26 avril 2004

Cent pour cent vacances et voyages d’affaires
Québec et Cuba : dos amigos!
Par Lucette Bernier
Les Québécois et les Cubains ont bien des affinités en commun, à commencer par leur langue issue de même souche latine. L’un possède des plages, l’autre les adore…l’un a des besoins et l’autre, des surplus et une bonne expertise.

Le tourisme, les affaires et des amitiés entre dirigeants constituent les principaux éléments de la filière québécoise très présente à Cuba.

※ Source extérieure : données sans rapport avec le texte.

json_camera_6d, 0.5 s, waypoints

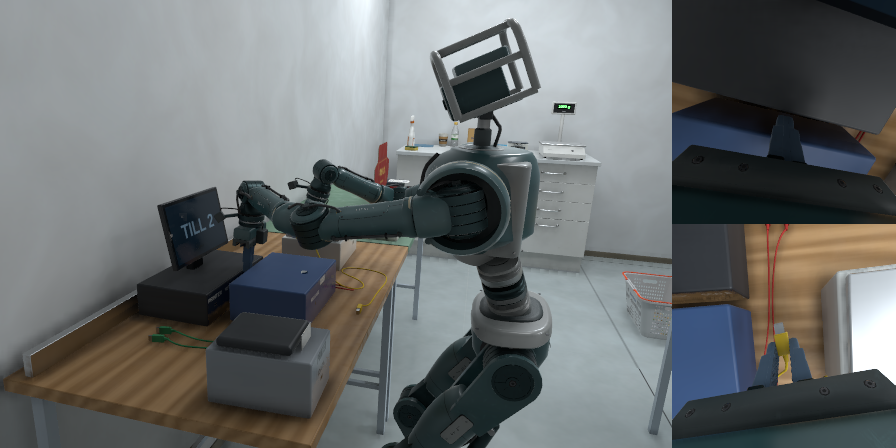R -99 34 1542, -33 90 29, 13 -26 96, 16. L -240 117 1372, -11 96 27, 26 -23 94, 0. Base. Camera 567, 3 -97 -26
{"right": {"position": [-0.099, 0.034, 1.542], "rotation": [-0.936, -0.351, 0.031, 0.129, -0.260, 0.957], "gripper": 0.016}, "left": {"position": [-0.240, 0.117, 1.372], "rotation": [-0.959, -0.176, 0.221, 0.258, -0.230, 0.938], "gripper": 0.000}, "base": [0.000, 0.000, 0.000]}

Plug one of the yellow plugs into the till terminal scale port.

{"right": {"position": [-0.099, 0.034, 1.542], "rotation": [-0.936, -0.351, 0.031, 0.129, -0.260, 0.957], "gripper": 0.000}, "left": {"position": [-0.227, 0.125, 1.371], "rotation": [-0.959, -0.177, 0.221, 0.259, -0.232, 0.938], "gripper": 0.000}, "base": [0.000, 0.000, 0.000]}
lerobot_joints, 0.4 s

Pour plusieurs Québécois, au fil des ans, les voyages d’agréments se sont transformés en voyages d’affaires. En constatant les lacunes dans divers services, les entrepreneurs Québécois ont offert leur expertise et principalement dans les domaines de l’agroalimentaire et de la construction. L’hôtel El Senador, auquel le joueur de hockey Serge Savard est associé, est l’exemple emblème de la présence des Québécois à Cuba. Pendant votre séjour dans la Gran Isla, peut-être vous servira-t-on du jambon apprêté par l’entreprise Cuisine Gaspésienne de Matane ou des yogourts de chez Natrel, deux exemples des produits agroalimentaire exporté dans l’Île.
Côté construction, la vitrine commerciale du Ministère de l’industrie et du commerce, à la Havane, permet à une dizaine d’entrepreneurs en construction d’offrir des matériaux comme des fenêtres, des portes, des accessoires de salle de bain… bref, tout ce qui est nécessaire pour construire et aménager les futurs hôtels cubains.

Les wa-wa québécoises

Vous avez probablement vu, ou entendu parler des autobus québécois qui se faufilent dans les rues étroites des villes de la Havane, de Matanza et de plusieurs autres. Leur présence est du à Daniel Côté, propriétaire du magasin Elvis Ameublement, un commerce où l’on vend des meubles et des appareils électroménagers usagés. C’est en constatant le criant problème de transport que connaît le pays, que Daniel Côté achetait, en 1995, 25 autobus mis au rancart par les villes de Montréal, Hull, Longueuil et Ottawa, et les revendait à Cuba. Pourquoi ne pas monter dans l’un d’eux (il en coûte que quelques pesos) et découvrir la ville par les rues pittoresques qu’ils sillonnent. Ils affichent encore leur ligne de trajet initiale comme celle de la rue Sherbrooke, à la Havane ainsi que les mêmes publicités qu’autrefois, comme celle du 911! Les autobus jaunes pour écoliers sont maintenant très en demande et là aussi, Daniel Côté répond à la demande.

Les bénévoles

L’aide bénévole fait aussi partie des échanges entre les deux peuples. Ainsi, en 1991, naissait le groupe Brigade Québec-Cuba. Par le biais de cet organisme, des centaines de jeunes participent bénévolement chaque année, pendant trois semaines à des travaux agricoles où ils côtoient des étudiants Cubains, eux aussi bénévoles.

Échange de monuments

En novembre 1999, une statue de bronze représentant Pierre Le Moyne d’Iberville, héros militaire de la Nouvelle-France, était offerte au Bureau de l’Historien de la Havane. La statue s’élève sur la Place du Québec dans la vieille Havane, ville où d’Iberville est mort en 1706. En échange, Québec a reçu un buste en bronze de José Marti, écrivain, journaliste et héros de la révolution cubaine. Il veille sur les lecteurs de la grande salle de la bibliothèque Gabrielle-Roy, à Québec.

Cette présence québécoise ne serait peut-être pas aussi importante, s’il n’y avait, à la base, une sincère amitié et une franche communication entre les deux peuples amis.